Ans.A Scanning Tunnelling Microscope (STM) is a microscope that can look very closely at the surface of an object. This means that one can see with greater resolution (resolving power). Through this, individual atoms can also be identified.

Q2. Explain Atomic or scanning force microscopy

Ans.

• Scanning force microscopy (SFM) is a microscopic instrument that can accurately show even the layers of atoms on the surface of an object.

• It can even show structures smaller than the nanometre scale with great precision.

• Shine light onto an object, focus the light with lenses and magnify it thousands of times more sharply than common laboratory microscopes.

Q3. What are the applications of lenses?

Ans.

• Magnifying glasses are made of convex lenses. Used in the process of microscope manufacturing.

• The virtual image is captured by cameras using a convex lens. Convex lenses of appropriate ability can be used in hypermetropia. The image can be accurately focused on the retina using a pair of appropriately convex lenses.

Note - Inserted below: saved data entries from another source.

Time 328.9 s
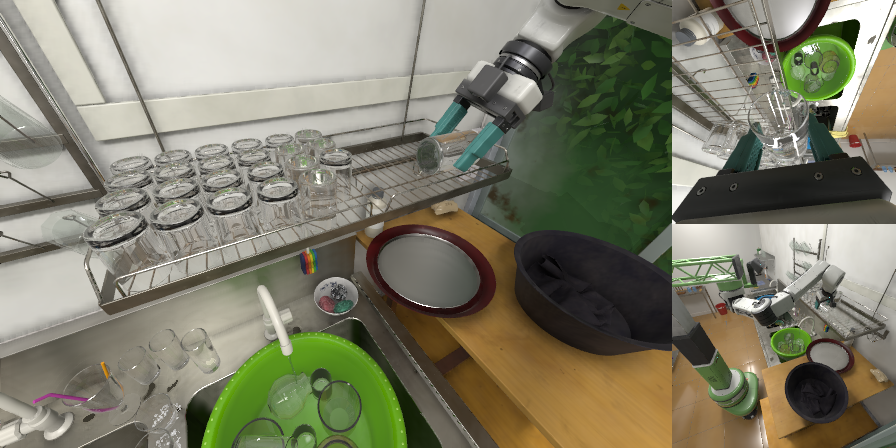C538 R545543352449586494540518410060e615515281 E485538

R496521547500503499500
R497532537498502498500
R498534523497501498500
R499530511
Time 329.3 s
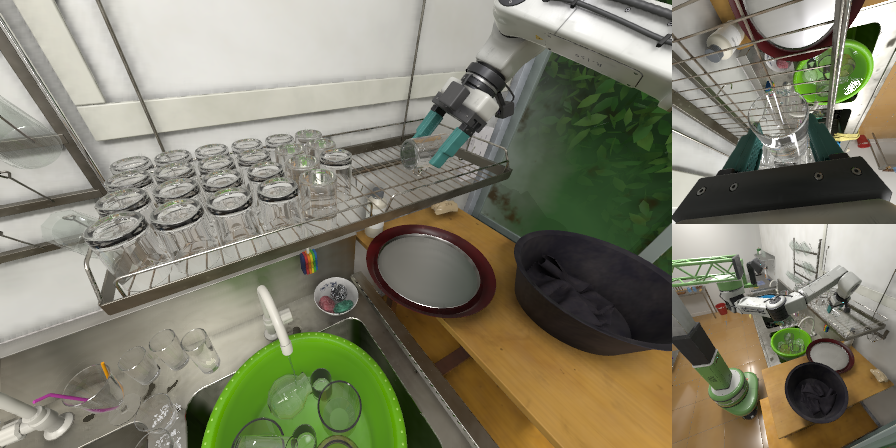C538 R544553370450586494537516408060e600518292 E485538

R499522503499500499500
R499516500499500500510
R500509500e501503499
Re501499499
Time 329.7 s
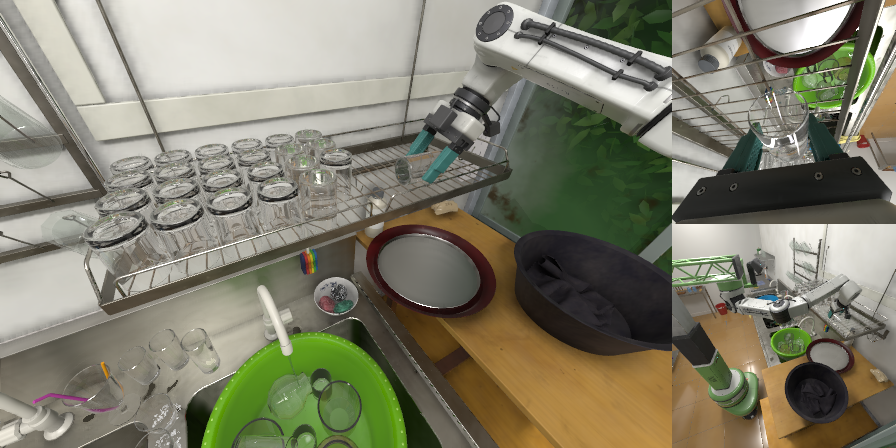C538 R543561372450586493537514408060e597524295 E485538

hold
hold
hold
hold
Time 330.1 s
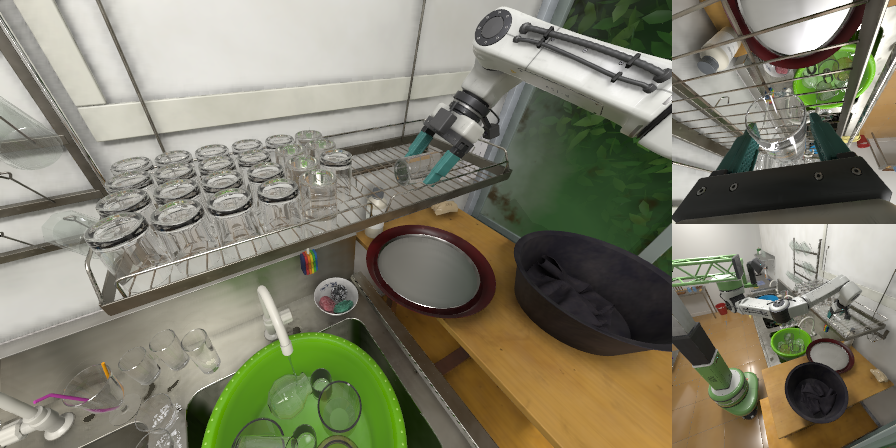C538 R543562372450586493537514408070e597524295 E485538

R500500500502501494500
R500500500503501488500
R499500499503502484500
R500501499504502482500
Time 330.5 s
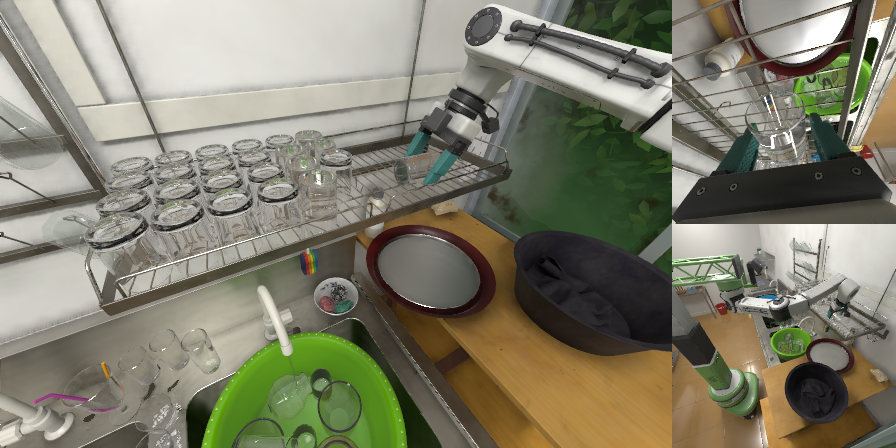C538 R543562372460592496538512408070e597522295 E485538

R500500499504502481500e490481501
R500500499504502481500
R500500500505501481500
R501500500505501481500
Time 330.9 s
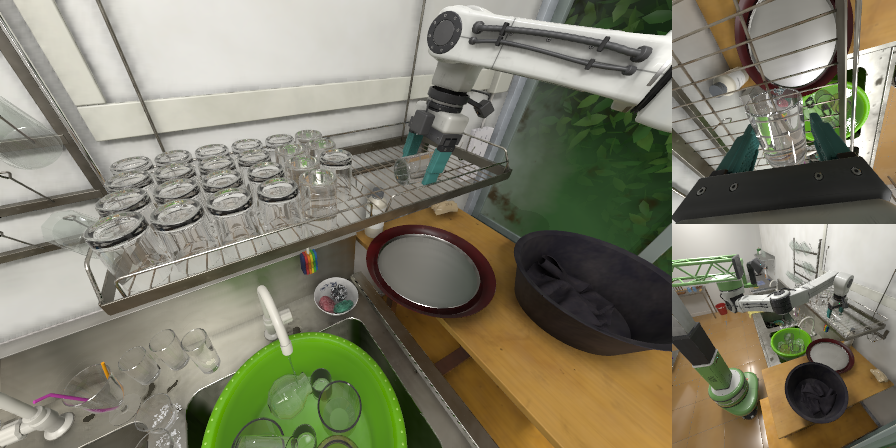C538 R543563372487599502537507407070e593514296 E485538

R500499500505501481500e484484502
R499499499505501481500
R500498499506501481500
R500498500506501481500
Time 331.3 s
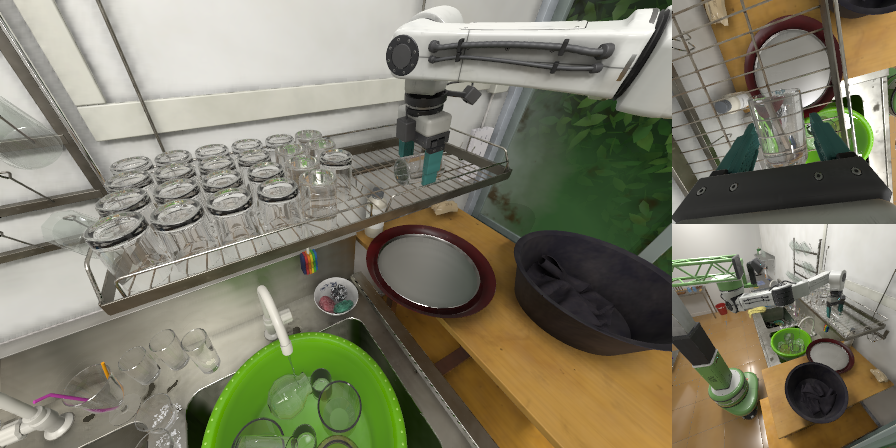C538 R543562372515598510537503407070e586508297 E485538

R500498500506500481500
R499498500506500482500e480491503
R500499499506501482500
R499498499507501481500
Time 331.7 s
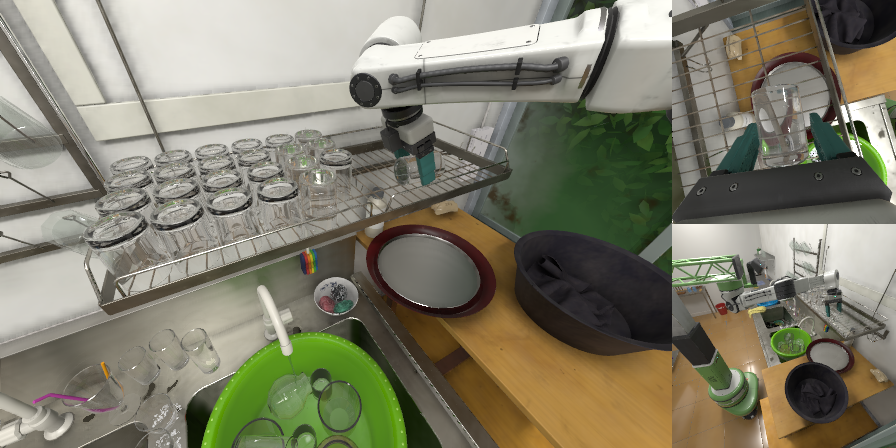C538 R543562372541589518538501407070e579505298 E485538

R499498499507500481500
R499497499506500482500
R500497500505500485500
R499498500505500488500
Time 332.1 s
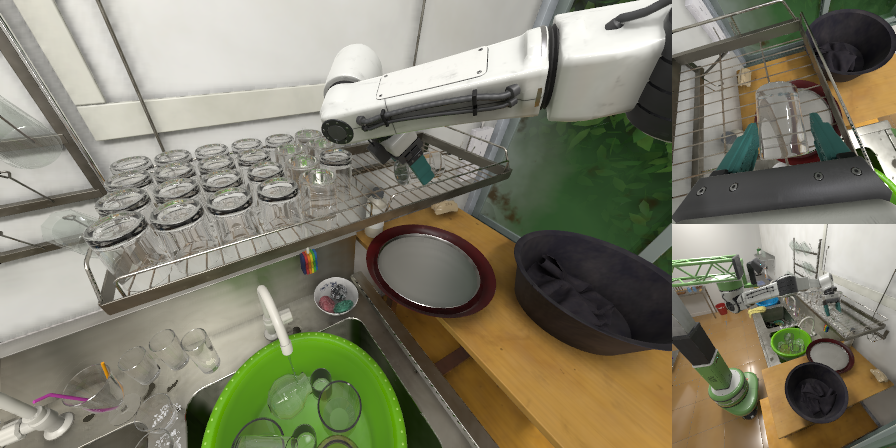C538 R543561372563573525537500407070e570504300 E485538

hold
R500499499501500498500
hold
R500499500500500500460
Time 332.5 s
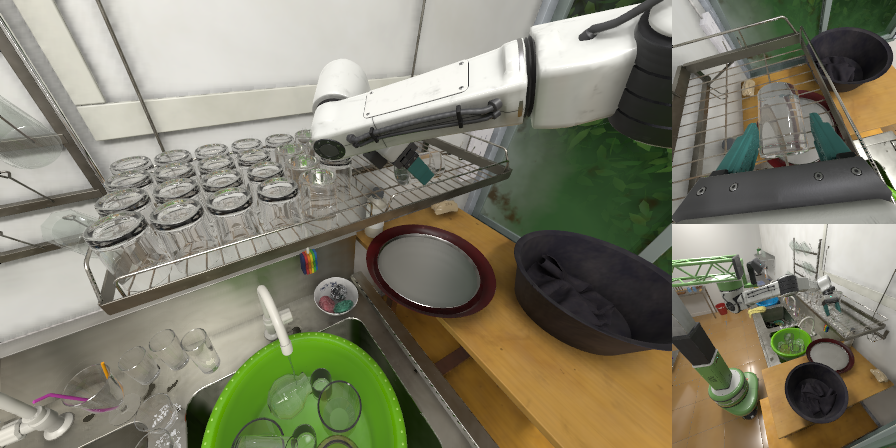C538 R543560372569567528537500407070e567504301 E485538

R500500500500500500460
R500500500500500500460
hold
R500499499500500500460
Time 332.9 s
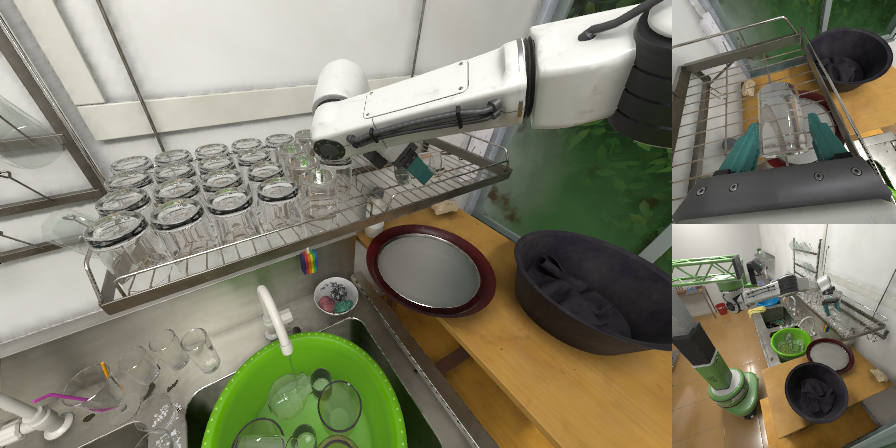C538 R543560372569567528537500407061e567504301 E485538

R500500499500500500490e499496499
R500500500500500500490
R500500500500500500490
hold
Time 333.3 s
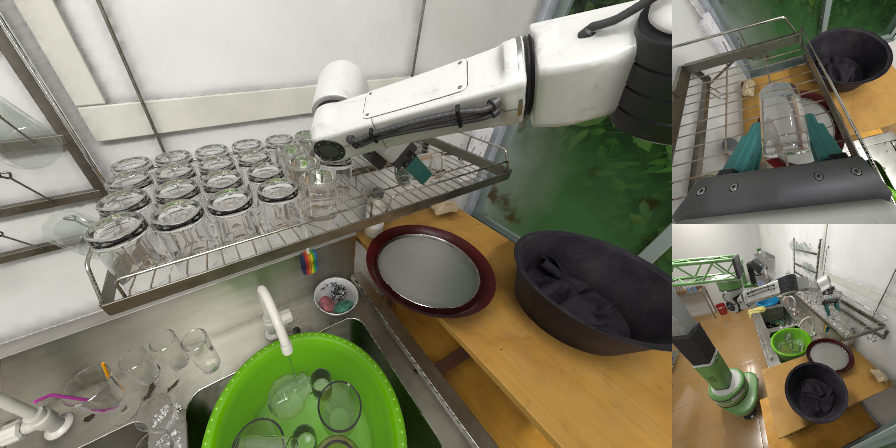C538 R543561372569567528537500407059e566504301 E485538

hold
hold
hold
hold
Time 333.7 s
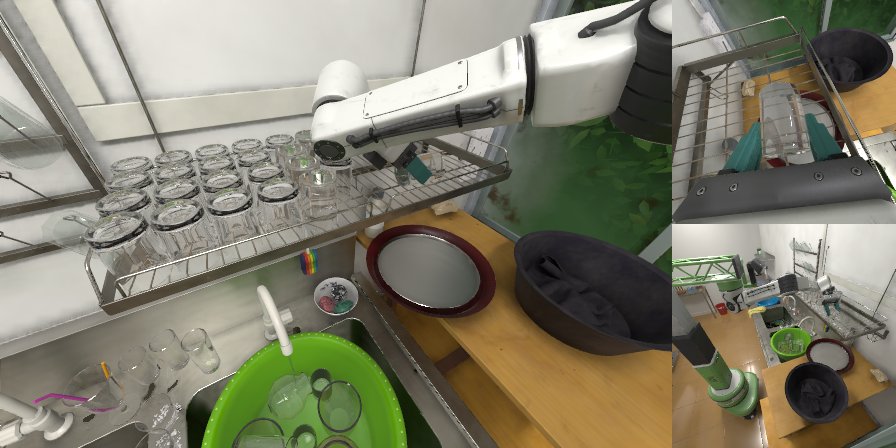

• Myopia defects can be solved by using a capable concave lens. The image of an appropriately capable concave lens will bring it back to the retina. Thus, this defect is corrected.

• Concave lenses are used in flashlights, binoculars, telescopes and eyeglasses.

Q4. What is a Prism?

Ans. A solid material which is made of glass is called a prism. It is made up of three rectangular planes that are not parallel to each other. One of the three faces is made up of scars. This rough surface is called the base of the prism. The two other faces are called deviations because they are polished.

Q5. What is an achromatic lens?

Ans. An achromatic lens is a lens unit designed to be achromatic. Achromatic lenses are usually used to bring red and blue waves to the same focus. These are usually made by combining lenses of different chromatic resolving power. One is a double concave lens and the other is a biconvex lens.